Tenho poucos livros desse escritor, apenas oito. Todavia, neles não encontrei um único e solitário poema ao qual faça qualquer tipo de restrição, quer de caráter formal, quer temático. Transcrevi vários deles, em inúmeras ocasiões, em textos que estão circulando internet afora, em variados espaços, tendo sempre o cuidado de justificar, e comprovar, os motivos da transcrição. E creio que com toda a incoerência que me é atribuída – muitas dessas atribuições justas, mas várias delas meros frutos do desconhecimento do que penso e do que escrevo – em relação a Neruda, pelo menos, invariavelmente mantive a coerência.

Raros poetas (na verdade não conheço nenhum) podem se orgulhar da façanha de serem delirantemente aplaudidos por uma multidão de mais de setenta mil pessoas ao declamarem seus poemas.
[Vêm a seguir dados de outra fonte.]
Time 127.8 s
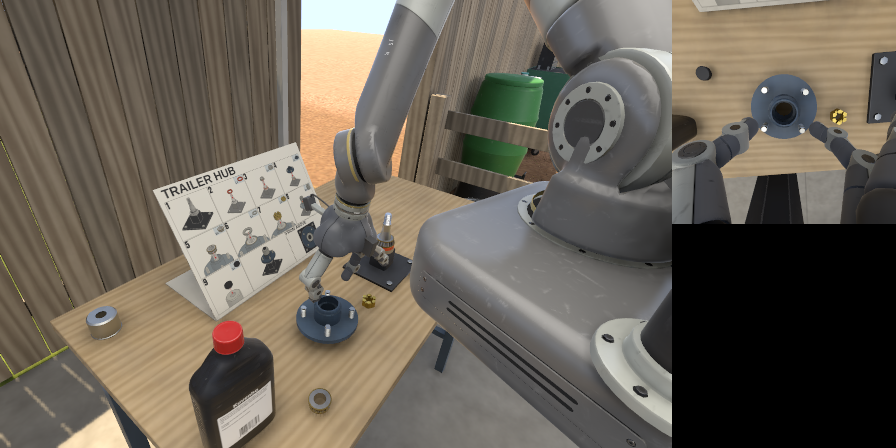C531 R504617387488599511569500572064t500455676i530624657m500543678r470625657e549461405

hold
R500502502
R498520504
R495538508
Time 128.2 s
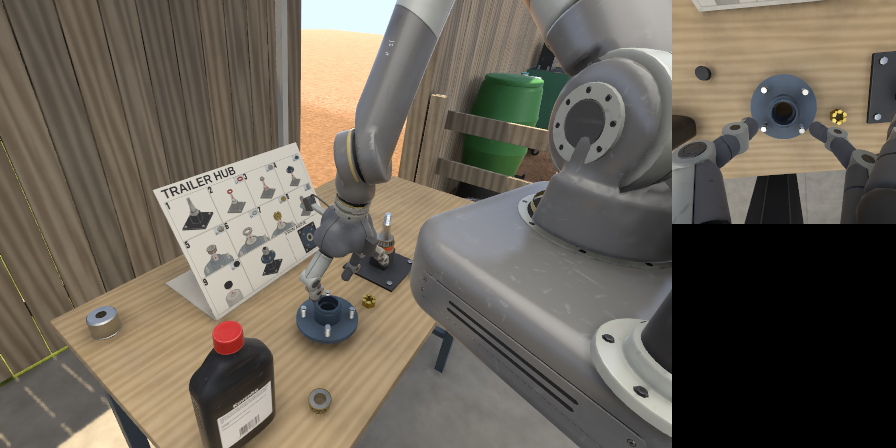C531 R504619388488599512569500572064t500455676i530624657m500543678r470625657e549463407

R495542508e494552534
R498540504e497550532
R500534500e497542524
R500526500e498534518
Mas isso aconteceu com Neruda, em outubro de 1971, poucos dias depois de ser anunciado como ganhador do Prêmio Nobel de Literatura. Isso ocorreu no Estádio Nacional de Santiago (de tristíssima memória para os chilenos, por ter sido transformado, dois anos depois, em gigantesca prisão por parte do regime do ditador Augusto Pinochet), quando se apresentou, ao vivo, para um público que escritor algum já teve que encarar, obtendo merecida (e até óbvia) consagração.

A esta altura, o paciente leitor já deve estar perdendo a paciência e se perguntando: “O que, raios, esse escritor tem a ver com primavera, tema destas reflexões?!”. Respondo: tem tudo a ver. Por que? Porque escreveu poemas maravilhosos e marcantes sobre esta estação. E notem como a vida costuma ser irônica. Pablo Neruda, que se recusou de ser candidato à Presidência da República do Chile (e certamente seria eleito), abrindo mão da candidatura em favor de Salvador Allende), morreu exatamente no início de uma primavera: a de 1973, ou seja, num 23 de setembro.
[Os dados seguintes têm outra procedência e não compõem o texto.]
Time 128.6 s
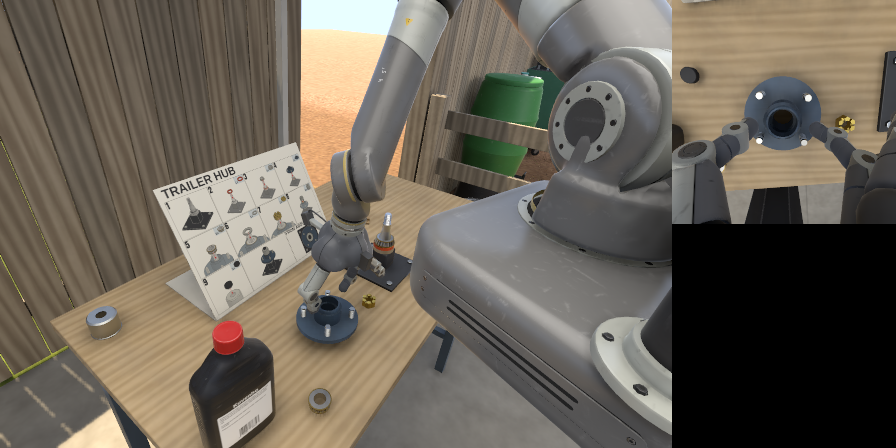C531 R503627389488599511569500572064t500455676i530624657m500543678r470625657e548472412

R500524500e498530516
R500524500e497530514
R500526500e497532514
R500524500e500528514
Seria um símbolo ditado pelo acaso e pelas circunstâncias? Considero-o assim. Neruda deixou a vida para conquistar o único tipo de imortalidade a que nós, frágeis e efêmeros humanos, podemos aspirar: a da memória. O do reconhecimento – tão desejado e não raro tão inacessível – do que fomos e, principalmente, do que fizemos.

Dos vários poemas que esse mito literário escreveu sobre a primavera, selecionei este (por pura questão de gosto pessoal), que partilho com vocês:

Primavera

“Quero apenas cinco coisas...
Primeiro é o amor sem fim
A segunda é ver o outono
A terceira é o grave inverno
Em quarto lugar o verão
A quinta coisa são teus olhos
Não quero dormir sem teus olhos.
Não quero ser... sem que me olhes.
Abro mão da primavera para que continues me olhando”.

Observe-se que das quatro estações do ano, a primavera foi a única que o poeta não manifestou desejo de ver. Os desavisados e desatentos podem entender que não lhe dava grande valor. Todavia, expressou, nas entrelinhas, exatamente o contrário. Ou seja, trocava o que considerava a época mais preciosa e valorizada do ano, por um prêmio que entendia ser ainda maior: o olhar da amada. Eu também trocaria... E, por uma até pitoresca ironia, o acaso atendeu ao seu desejo. Levou-o do mundo dos vivos exatamente no início de nova primavera. Só não sei se antes de morrer sua amada continuou ou não olhando em seus olhos, até que estes se apagassem de vez para a vida.